The substring with start index = 6 is "bac", which is an anagram of "abc".

Example 2:

Input:
s: "abab" p: "ab"

Output:
[0, 1, 2]

Explanation:
The substring with start index = 0 is "ab", which is an anagram of "ab".
The substring with start index = 1 is "ba", which is an anagram of "ab".
The substring with start index = 2 is "ab", which is an anagram of "ab".

Solution

This is an anagram problem. As defined from Google translation: "a word, phrase, or name formed by rearranging the letters of another, such as cinema, formed from iceman."

That means all anagrams have the same letters but different combination, obviously, we can get the same string if we sort two anagrams. This is a key two strings to compare.

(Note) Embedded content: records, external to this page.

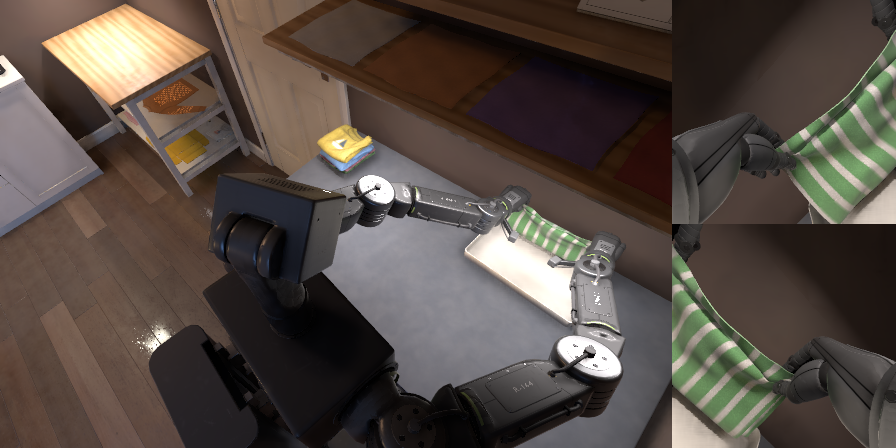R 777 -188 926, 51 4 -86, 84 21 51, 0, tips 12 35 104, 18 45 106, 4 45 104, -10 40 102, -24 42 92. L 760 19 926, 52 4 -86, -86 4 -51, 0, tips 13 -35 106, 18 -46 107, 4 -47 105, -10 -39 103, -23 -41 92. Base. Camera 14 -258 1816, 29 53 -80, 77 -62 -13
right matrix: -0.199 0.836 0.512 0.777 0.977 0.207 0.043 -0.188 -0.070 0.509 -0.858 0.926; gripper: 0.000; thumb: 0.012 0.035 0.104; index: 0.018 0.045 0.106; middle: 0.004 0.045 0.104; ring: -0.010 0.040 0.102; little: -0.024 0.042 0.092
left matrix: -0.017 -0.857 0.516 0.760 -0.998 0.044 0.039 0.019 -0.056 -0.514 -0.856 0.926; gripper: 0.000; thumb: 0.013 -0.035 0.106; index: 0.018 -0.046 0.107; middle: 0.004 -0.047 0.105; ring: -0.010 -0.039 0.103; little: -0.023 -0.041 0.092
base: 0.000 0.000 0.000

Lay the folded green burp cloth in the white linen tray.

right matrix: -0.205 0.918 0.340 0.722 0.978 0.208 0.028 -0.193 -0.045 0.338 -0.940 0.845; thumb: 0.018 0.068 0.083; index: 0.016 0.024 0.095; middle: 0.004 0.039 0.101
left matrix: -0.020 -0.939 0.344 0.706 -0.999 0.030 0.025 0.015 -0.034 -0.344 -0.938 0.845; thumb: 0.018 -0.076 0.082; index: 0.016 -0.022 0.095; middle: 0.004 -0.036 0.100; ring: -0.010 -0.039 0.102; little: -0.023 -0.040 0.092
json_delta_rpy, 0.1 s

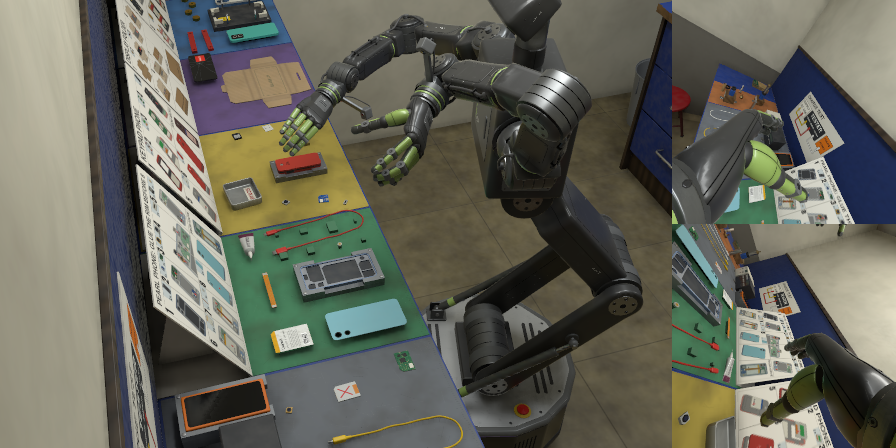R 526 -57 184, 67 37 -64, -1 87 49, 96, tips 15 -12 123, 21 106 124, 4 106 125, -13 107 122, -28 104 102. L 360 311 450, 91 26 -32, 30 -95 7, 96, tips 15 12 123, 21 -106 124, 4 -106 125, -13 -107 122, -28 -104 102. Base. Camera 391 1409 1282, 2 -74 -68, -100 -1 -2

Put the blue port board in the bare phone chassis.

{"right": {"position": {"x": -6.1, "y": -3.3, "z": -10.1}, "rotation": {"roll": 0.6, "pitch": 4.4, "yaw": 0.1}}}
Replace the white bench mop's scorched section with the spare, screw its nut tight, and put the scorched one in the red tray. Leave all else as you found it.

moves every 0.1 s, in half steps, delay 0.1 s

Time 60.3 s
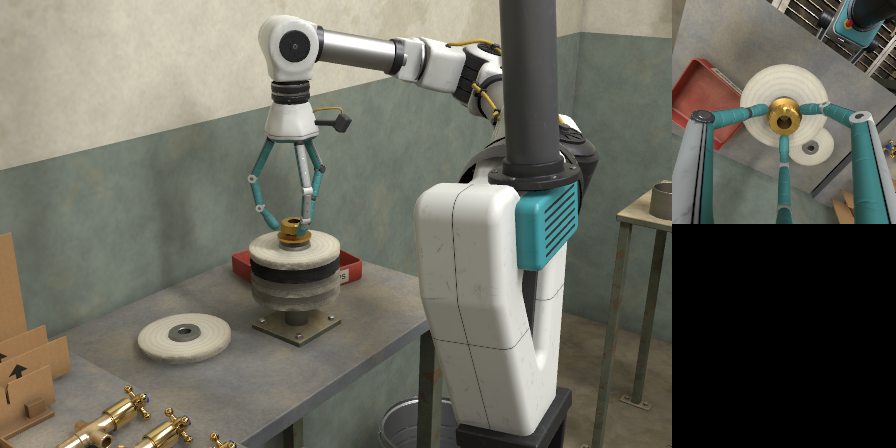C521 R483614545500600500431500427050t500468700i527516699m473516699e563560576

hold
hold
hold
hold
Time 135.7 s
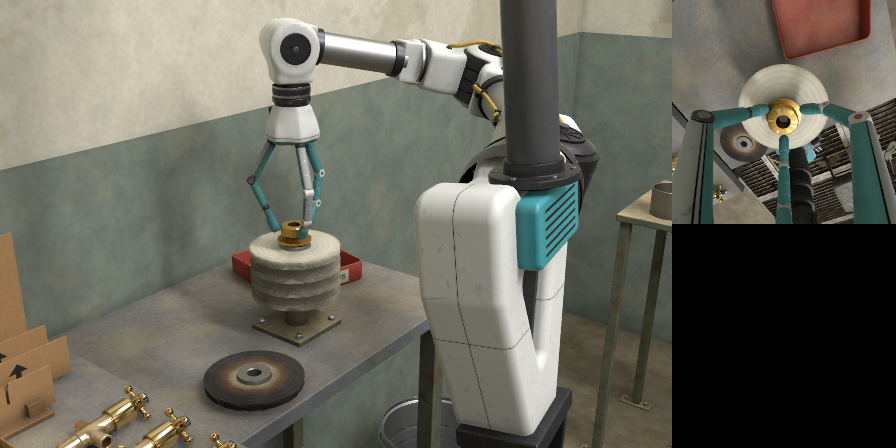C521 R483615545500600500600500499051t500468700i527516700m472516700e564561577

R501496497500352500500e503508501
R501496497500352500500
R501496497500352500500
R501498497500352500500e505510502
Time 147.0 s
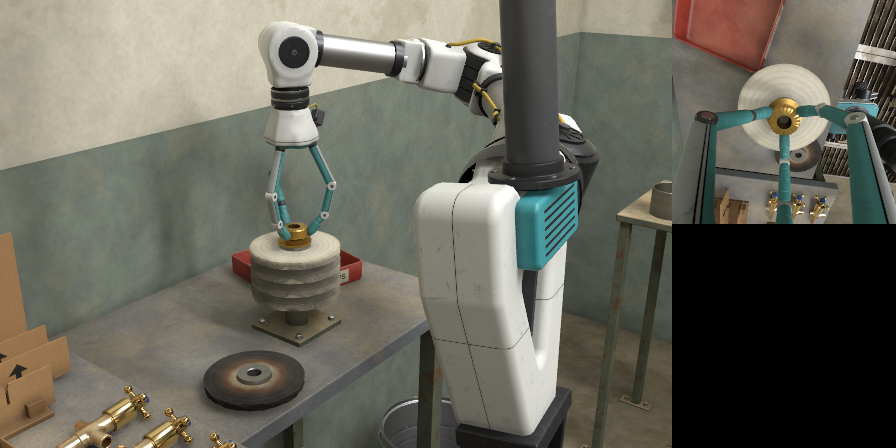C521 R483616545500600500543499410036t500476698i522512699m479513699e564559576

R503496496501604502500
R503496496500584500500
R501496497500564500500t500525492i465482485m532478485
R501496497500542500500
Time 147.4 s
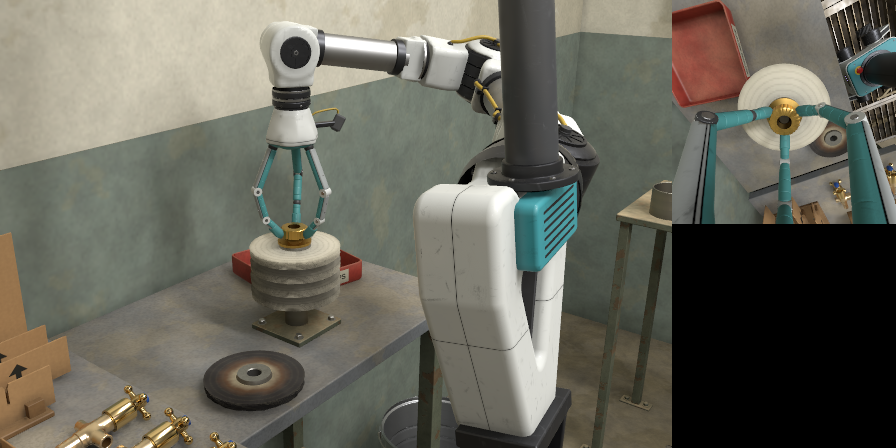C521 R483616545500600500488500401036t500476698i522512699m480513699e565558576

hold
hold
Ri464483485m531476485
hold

Solution one: compare each sub-strings(TLE).

• sort the string p
• Loop from s, find the sub-string with the same size with p, sort the sub-string, compare they are equal or not.

Suppose the size of p is m, the size of s is n.

Time complexity is O(nmlgm).

class Solution {
public:
    vector<int> findAnagrams(string s, string p) {
        sort(p.begin(), p.end());
        int size = p.size();
        if(s.size() < p.size()){
            return {};
        }
        vector<int> indices;
        for(int i = 0; i <= s.size() - size; i++){
            string str = s.substr(i, size);
            sort(str.begin(), str.end());
            if(str == p){
                indices.push_back(i);
            }
        }
        return indices;
    }
};

Solution two: sliding window(AC)

This is a very classical idea to solve the problem. We keep a sliding window with the size of string p, recording the appearances of each letter in this window(since all lower case letters). Compare the vector with target(the vector of p).

Update the appearances each time when we move the sliding window.

Time complexity is O(26n) -- > O(n), since 26 is a constant number. space complexity is O(26 * 2) --> O(1), since it does not expand with the size of string increases.

class Solution {
public:
    vector<int> findAnagrams(string s, string p) {
        vector<int> pv(26, 0), sv(26, 0), indices;
        if(s.size() < p.size()){
            return {};
        }
        for(int i = 0; i < p.size(); i++){
            ++sv[s[i] - 'a'];
            ++pv[p[i] - 'a'];
        }
        if(sv == pv){
            indices.push_back(0);    
        }
        for(int i = p.size(); i < s.size(); i++){
            ++sv[s[i] - 'a'];
            --sv[s[i - p.size()] - 'a'];
            if(sv == pv){
                indices.push_back(i - p.size() + 1);
            }
        }
        return indices;
    }
};